Marine extinction rates for the last few million years

Range cetaceans 0.06: marine carnivores 0.04: echinoids 0.01: brachiopods 0.001 genera extinctions per million genera per year
Organism Metazoa animals
Reference De Vos JM, Joppa LN, Gittleman JL, Stephens PR, Pimm SL. Estimating the normal background rate of species extinction. Conserv Biol. 2015 Apr29(2):452-62. doi: 10.1111/cobi.12380. p.454 left column 5th paragraphPubMed ID25159086
Primary Source Harnik PG et al., Extinctions in ancient and modern seas. Trends Ecol Evol. 2012 Nov27(11):608-17. doi: 10.1016/j.tree.2012.07.010.PubMed ID22889500
Comments P.454 left column 5th paragraph: "Alroy (1996) estimated 0.165 extinctions of genera per million genera years for Cenozoic mammals. Most paleontological studies assess genera, not species (Flessa & Jablonski 1985).
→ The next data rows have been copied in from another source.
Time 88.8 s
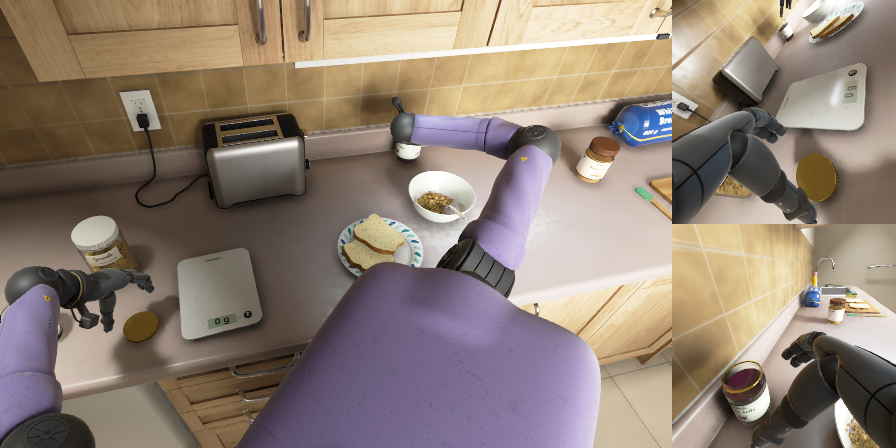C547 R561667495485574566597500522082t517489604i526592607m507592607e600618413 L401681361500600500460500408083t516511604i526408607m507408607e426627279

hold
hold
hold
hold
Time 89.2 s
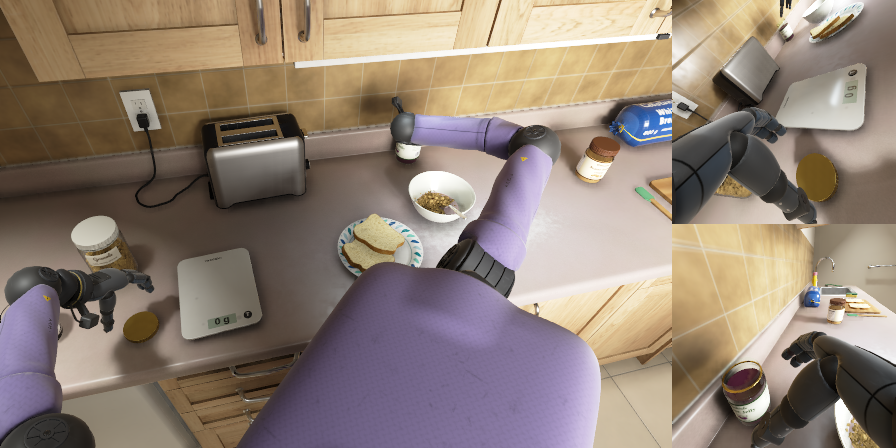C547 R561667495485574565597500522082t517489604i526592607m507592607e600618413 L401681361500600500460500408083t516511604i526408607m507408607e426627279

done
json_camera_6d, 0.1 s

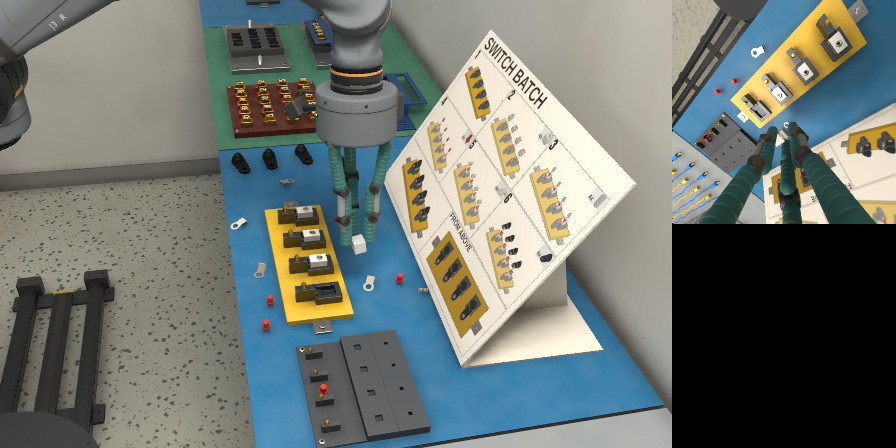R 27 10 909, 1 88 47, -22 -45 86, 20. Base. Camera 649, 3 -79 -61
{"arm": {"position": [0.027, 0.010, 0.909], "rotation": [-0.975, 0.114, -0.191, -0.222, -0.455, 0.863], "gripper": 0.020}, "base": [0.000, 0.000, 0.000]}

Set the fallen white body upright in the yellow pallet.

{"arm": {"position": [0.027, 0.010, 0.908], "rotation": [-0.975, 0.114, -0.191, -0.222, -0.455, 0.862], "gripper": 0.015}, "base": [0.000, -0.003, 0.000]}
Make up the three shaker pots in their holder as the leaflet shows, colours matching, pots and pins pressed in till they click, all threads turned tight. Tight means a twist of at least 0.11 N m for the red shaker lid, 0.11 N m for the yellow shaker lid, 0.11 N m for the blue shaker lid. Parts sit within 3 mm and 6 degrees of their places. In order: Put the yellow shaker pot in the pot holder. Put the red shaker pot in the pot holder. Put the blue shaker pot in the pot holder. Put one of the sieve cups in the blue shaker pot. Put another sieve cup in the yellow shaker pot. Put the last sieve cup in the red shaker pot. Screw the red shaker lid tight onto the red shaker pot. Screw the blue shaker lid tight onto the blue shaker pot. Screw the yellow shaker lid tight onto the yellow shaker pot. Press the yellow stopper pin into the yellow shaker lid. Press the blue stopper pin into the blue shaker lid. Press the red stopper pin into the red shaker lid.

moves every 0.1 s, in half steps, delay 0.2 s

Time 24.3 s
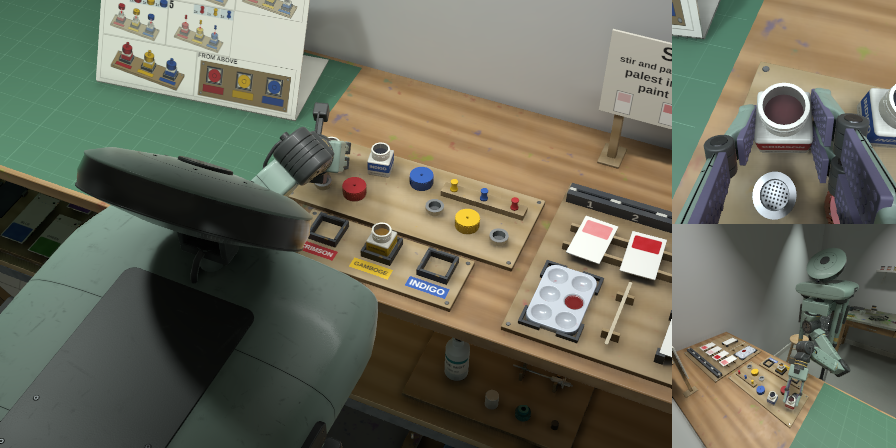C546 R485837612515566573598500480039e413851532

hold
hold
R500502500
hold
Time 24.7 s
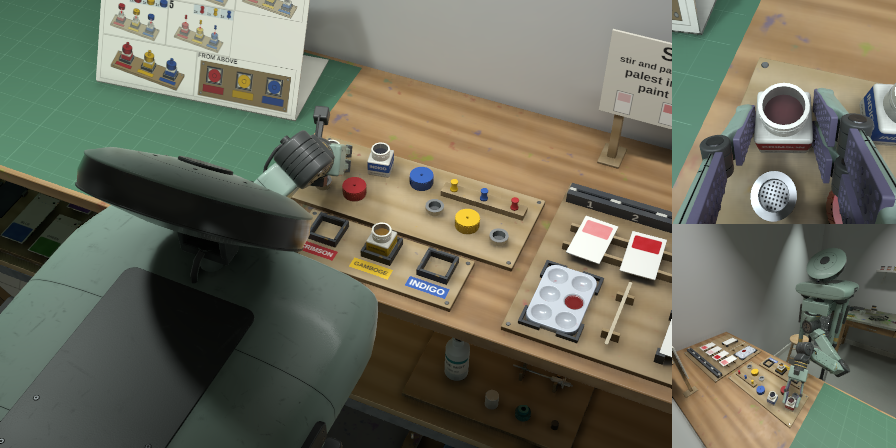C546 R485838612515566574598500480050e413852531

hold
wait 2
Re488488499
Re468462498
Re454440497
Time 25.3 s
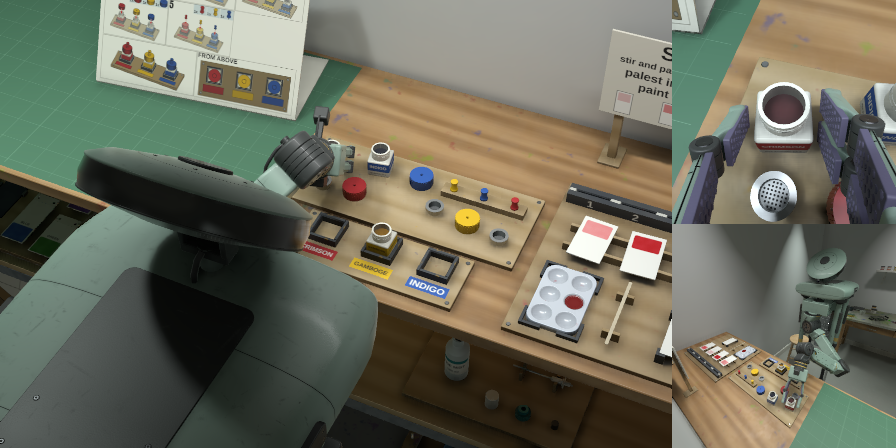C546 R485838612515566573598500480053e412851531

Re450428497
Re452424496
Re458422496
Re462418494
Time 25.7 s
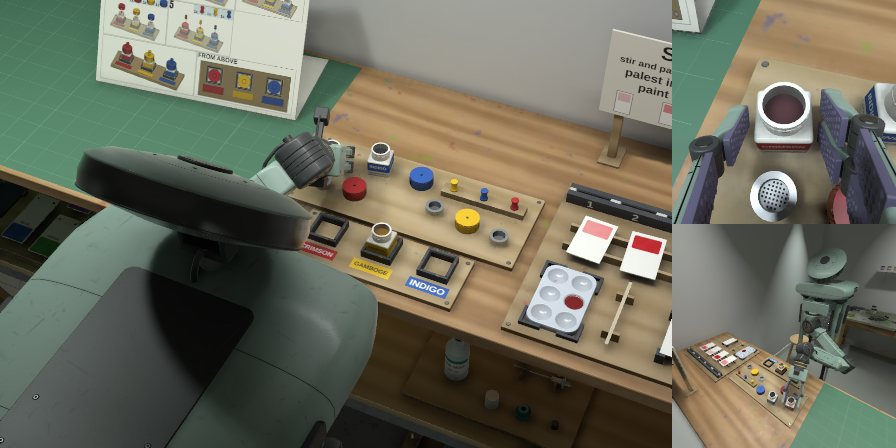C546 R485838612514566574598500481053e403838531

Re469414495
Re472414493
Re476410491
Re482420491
Harnik et al. (primary source) examined marine taxa. Their extinction rate is a dimensionless extinction fraction, the natural logarithm of the fractional survival of genera measured over an average stage length of 7 million years. Converting these fractions to their corresponding rates yields values for the last few million years of 0.06 genera extinctions per million genera for cetaceans, 0.04 for marine carnivores, and from 0.001 (brachiopods) to 0.01 (echinoids) for a variety of marine invertebrates. Put another way, 1% of echinoid genera are lost per million years."